Muere en 1967 en un hospital de Nueva York. Entre las pertenencias que llevó consigo en su último viaje figuraban un libro de Auden, una fotografía de sus padres y un reloj azul esmaltado con ribetes plateados que lucía la inscripción: «Busca el camino».
«En primer lugar, el amor es una experiencia común a dos personas.
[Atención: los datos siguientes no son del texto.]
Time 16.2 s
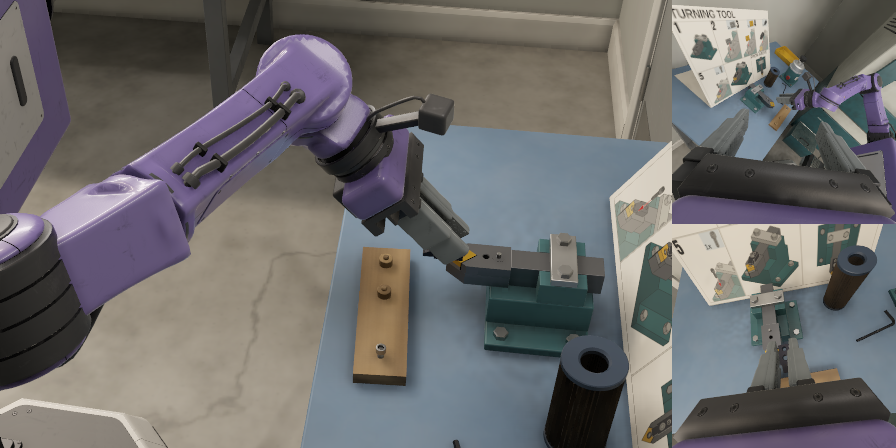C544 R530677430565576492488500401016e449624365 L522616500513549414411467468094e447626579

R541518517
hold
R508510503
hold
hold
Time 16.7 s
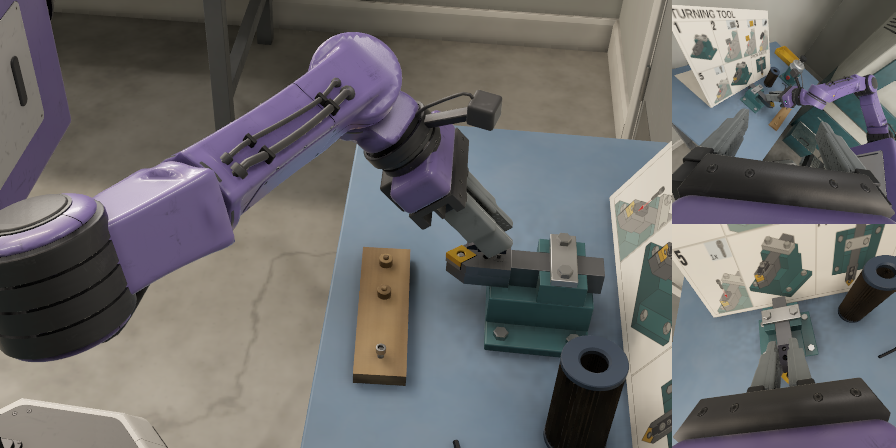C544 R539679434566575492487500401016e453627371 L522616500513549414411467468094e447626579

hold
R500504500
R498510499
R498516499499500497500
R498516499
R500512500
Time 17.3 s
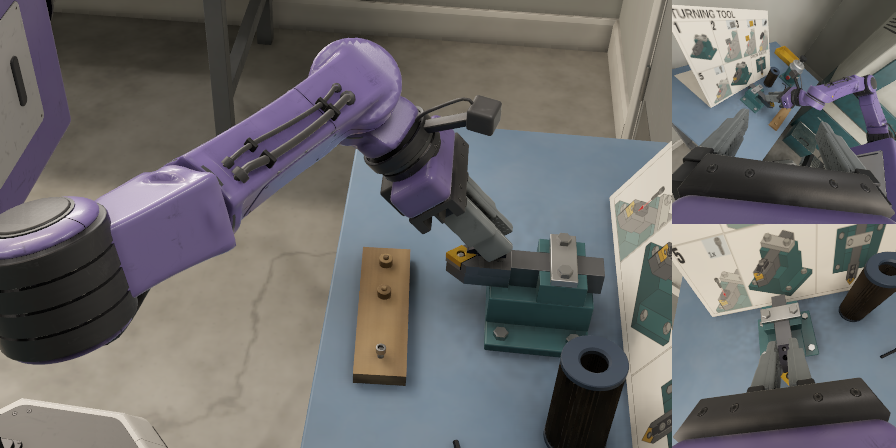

Pero el hecho de ser una experiencia común no quiere decir que sea una experiencia similar para las dos partes afectadas. Hay el amante y hay el amado, y cada uno de ellos proviene de regiones distintas. Con mucha frecuencia, el amado no es más que un estímulo para el amor acumulado durante años en el corazón del amante. No hay amante que no se dé cuenta de esto, con mayor o menor claridad; en el fondo, sabe que su amor es un amor solitario».
La Balada del Café Triste – Carson McCullers.